Если быстро замерзают стопы осенью и зимой, то проблема кроется в кровообращении. Не всегда это сердечно-сосудистое заболевание, возможно, вы носите модельную обувь с узкой колодкой и носком, тем самым нарушая кровообращение в стопе.
Также это может быть обувь не по размеру — маленькую, что часто встречается у женщин, которые хотят миниатюрную внешне ножку.
Но есть и другие способы разогнать кровообращение. Рассказываем о них.
Узнайте свой размер обуви
Что стопы не мерзли в холода, во-первых, нужно носить обувь по размеру. Узнать свой настоящий размер просто: поставьте стопу на чистый лист, наступите на нее всем весом (чтобы стопа максимально расплющилась и увеличилась), в таком положении обведите ее карандашом.
Затем измерьте линейкой — от самой высокой точки большого пальца до пятки. Поучившиеся сантиметры переведите в российский размер (много табличек в интернете).
Выбирая обувь, старайтесь чтобы носок был не слишком узкий.
Кроме того, существует так называемая босоногая обувь, где колодка повторяет анатомическую форму ступни.
Массаж для стоп
Разогнать кровь в стопе может массаж, но не обязательно руками.
«Самое лучше средство для теплых стоп — это регулярно делать массаж и ходить босиком по разным поверхностям: песку, траве и подобному».
Также можно приобрести специальные ортоковрики для стоп — они бывают как для детей, так и для взрослых. Улучшить кровообращение помогут массажные мячи или роллы МФР.
Для домашних тренировок эксперт предлагает упражнения.
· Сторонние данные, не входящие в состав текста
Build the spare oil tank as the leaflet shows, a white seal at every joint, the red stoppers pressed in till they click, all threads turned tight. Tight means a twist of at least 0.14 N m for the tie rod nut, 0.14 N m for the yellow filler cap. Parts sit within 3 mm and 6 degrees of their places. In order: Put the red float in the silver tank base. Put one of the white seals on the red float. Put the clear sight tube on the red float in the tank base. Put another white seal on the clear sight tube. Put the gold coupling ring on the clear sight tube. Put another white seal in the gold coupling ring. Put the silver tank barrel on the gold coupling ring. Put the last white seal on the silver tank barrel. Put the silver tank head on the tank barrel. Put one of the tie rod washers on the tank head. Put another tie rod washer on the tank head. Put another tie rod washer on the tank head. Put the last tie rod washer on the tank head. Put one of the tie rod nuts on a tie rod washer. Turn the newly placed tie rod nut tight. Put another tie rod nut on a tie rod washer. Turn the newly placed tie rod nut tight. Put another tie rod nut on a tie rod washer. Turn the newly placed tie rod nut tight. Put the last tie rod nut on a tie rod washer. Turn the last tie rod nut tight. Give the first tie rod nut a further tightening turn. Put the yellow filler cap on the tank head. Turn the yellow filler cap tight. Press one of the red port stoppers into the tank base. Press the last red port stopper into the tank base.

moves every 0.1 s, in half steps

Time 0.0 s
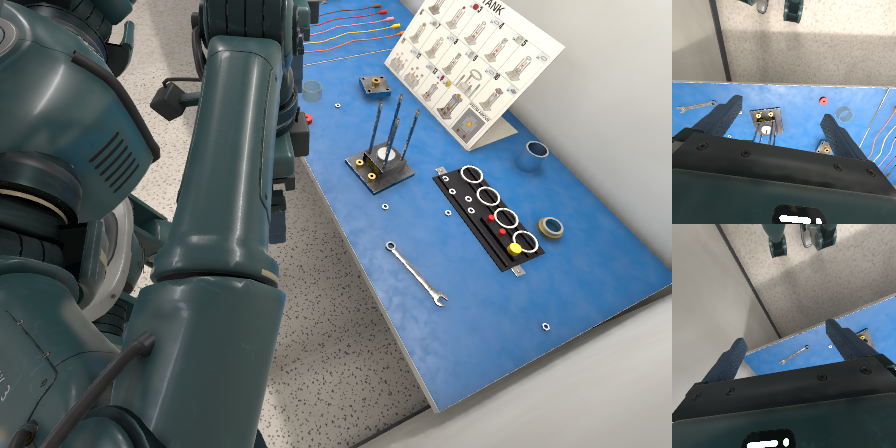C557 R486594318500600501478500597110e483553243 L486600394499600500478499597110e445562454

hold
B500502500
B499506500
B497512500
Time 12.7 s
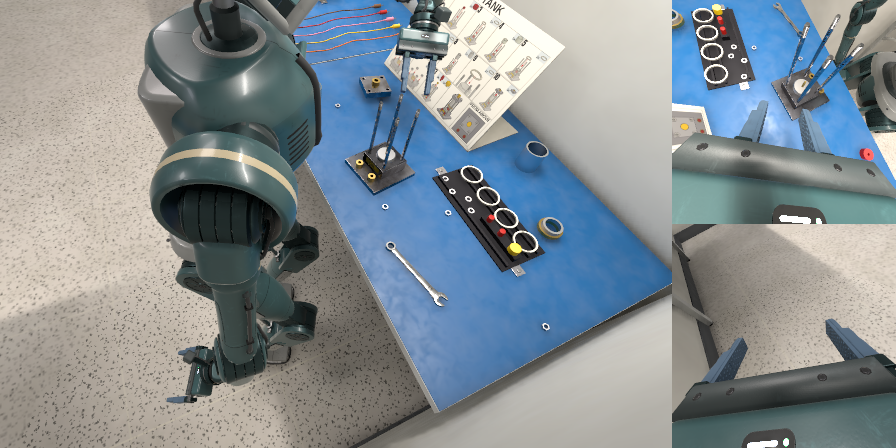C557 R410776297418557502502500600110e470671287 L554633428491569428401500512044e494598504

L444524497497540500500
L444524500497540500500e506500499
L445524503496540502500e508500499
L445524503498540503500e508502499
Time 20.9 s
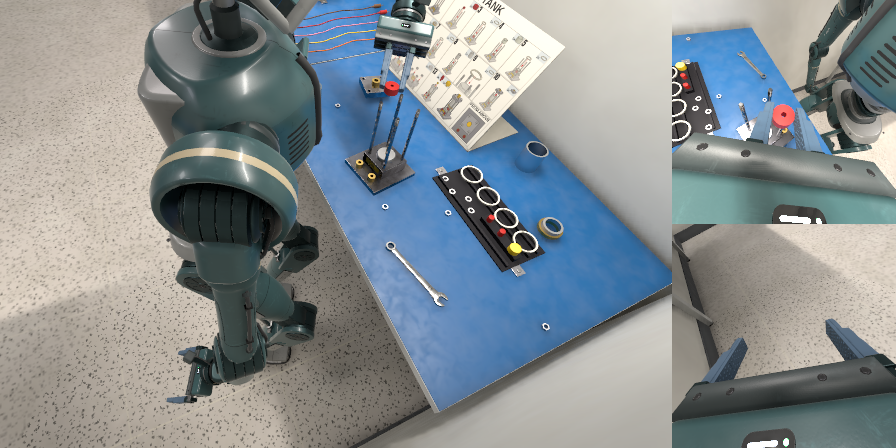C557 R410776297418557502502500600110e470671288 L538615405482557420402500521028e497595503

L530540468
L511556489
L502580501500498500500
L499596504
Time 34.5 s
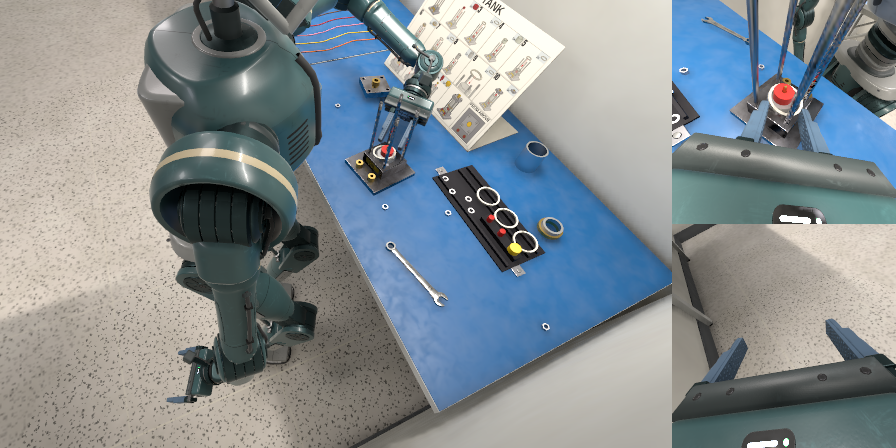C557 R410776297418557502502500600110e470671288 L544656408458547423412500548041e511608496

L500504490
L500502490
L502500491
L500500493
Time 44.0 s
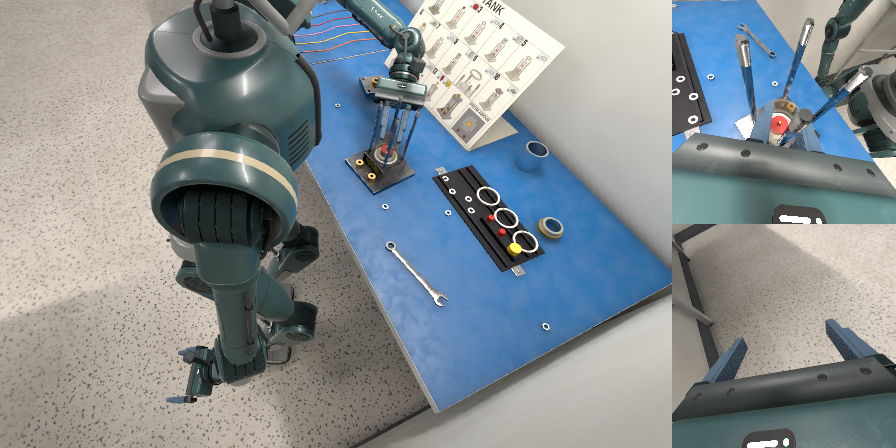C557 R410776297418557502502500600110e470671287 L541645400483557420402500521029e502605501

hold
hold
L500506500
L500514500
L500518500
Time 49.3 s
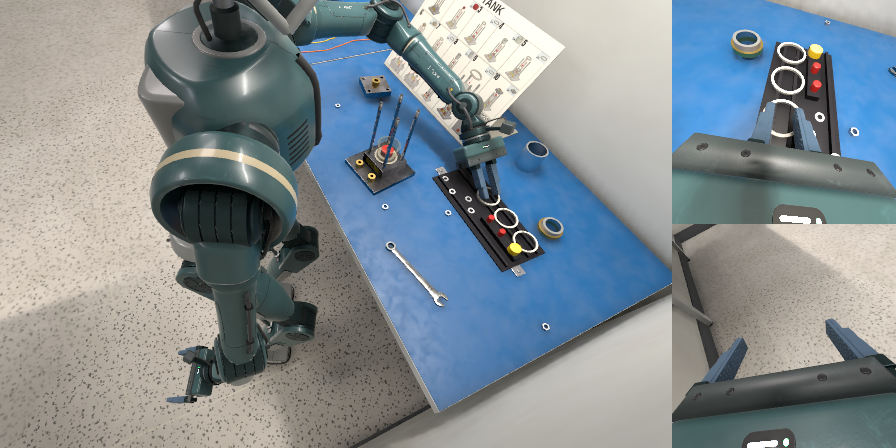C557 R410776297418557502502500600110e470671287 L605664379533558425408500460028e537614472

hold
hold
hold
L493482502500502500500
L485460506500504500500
4 согревающих упражнения для стоп
МФР стоп
Понадобится массажный мяч или тонкий цилиндр (подойдет и стеклянная бутылка или швабра). Покатайте стопу от пятки до подушечек пальцев 10-15 раз. Давление выбирайте по ощущениям. Если сильно чувствительно, то можно выполнять в положении сидя на стуле.
МФР голени
Понадобится массажный мяч или тонкий цилиндр (подойдет и стеклянная бутылка).
Покатайте голень от пятки до подушечек пальцев 10-15 раз. Давление выбирайте также по ощущениям.
Пассивная мобильность голеностопа
Исходное положение: сидя. Положите одну ногу на другую так, чтобы голеностоп оставался свободным (можно выполнять сидя на стуле). Захватите рукой стопу, пальцы рук между пальцами стоп. Далее покрутите стопу по кругу в обе стороны по 10-15 раз.
Активная мобильность голеностопа в положении стоя
Исходное положение: стоя (или тоже сидя на стуле). Выполните вращение голеностопом наружу и вовнутрь по 10-12 повторений.
Рекомендуется выполнять этот комплекс упражнений каждый день вечером после трудового дня или перед интенсивной тренировкой.